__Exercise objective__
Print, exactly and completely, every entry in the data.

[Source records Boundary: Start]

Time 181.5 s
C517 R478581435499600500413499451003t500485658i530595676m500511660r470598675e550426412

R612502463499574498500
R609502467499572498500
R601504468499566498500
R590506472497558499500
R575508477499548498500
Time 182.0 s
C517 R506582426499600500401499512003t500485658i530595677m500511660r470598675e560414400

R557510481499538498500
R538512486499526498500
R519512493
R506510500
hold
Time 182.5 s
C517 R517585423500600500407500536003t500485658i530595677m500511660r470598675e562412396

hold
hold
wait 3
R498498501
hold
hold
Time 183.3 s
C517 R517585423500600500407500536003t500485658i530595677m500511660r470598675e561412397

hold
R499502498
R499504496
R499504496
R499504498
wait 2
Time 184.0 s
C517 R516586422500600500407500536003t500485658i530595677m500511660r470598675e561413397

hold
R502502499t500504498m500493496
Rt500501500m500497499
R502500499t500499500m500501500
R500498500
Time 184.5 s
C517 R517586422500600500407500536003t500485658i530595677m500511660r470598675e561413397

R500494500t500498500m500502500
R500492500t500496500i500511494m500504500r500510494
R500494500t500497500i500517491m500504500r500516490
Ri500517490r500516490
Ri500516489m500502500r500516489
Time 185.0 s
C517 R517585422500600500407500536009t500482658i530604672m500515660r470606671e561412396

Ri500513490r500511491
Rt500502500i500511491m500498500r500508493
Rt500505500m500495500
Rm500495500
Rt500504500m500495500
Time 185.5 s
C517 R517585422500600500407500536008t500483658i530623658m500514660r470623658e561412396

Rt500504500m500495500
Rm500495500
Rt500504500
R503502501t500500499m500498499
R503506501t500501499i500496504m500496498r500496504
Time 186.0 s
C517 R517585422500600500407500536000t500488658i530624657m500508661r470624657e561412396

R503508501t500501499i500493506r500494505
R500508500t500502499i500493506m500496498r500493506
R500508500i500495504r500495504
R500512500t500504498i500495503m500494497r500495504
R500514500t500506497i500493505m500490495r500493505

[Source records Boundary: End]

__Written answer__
Time 181.5 s
C517 R478581435499600500413499451003t500485658i530595676m500511660r470598675e550426412

R612502463499574498500
R609502467499572498500
R601504468499566498500
R590506472497558499500
R575508477499548498500
Time 182.0 s
C517 R506582426499600500401499512003t500485658i530595677m500511660r470598675e560414400

R557510481499538498500
R538512486499526498500
R519512493
R506510500
hold
Time 182.5 s
C517 R517585423500600500407500536003t500485658i530595677m500511660r470598675e562412396

hold
hold
wait 3
R498498501
hold
hold
Time 183.3 s
C517 R517585423500600500407500536003t500485658i530595677m500511660r470598675e561412397

hold
R499502498
R499504496
R499504496
R499504498
wait 2
Time 184.0 s
C517 R516586422500600500407500536003t500485658i530595677m500511660r470598675e561413397

hold
R502502499t500504498m500493496
Rt500501500m500497499
R502500499t500499500m500501500
R500498500
Time 184.5 s
C517 R517586422500600500407500536003t500485658i530595677m500511660r470598675e561413397

R500494500t500498500m500502500
R500492500t500496500i500511494m500504500r500510494
R500494500t500497500i500517491m500504500r500516490
Ri500517490r500516490
Ri500516489m500502500r500516489
Time 185.0 s
C517 R517585422500600500407500536009t500482658i530604672m500515660r470606671e561412396

Ri500513490r500511491
Rt500502500i500511491m500498500r500508493
Rt500505500m500495500
Rm500495500
Rt500504500m500495500
Time 185.5 s
C517 R517585422500600500407500536008t500483658i530623658m500514660r470623658e561412396

Rt500504500m500495500
Rm500495500
Rt500504500
R503502501t500500499m500498499
R503506501t500501499i500496504m500496498r500496504
Time 186.0 s
C517 R517585422500600500407500536000t500488658i530624657m500508661r470624657e561412396

R503508501t500501499i500493506r500494505
R500508500t500502499i500493506m500496498r500493506
R500508500i500495504r500495504
R500512500t500504498i500495503m500494497r500495504
R500514500t500506497i500493505m500490495r500493505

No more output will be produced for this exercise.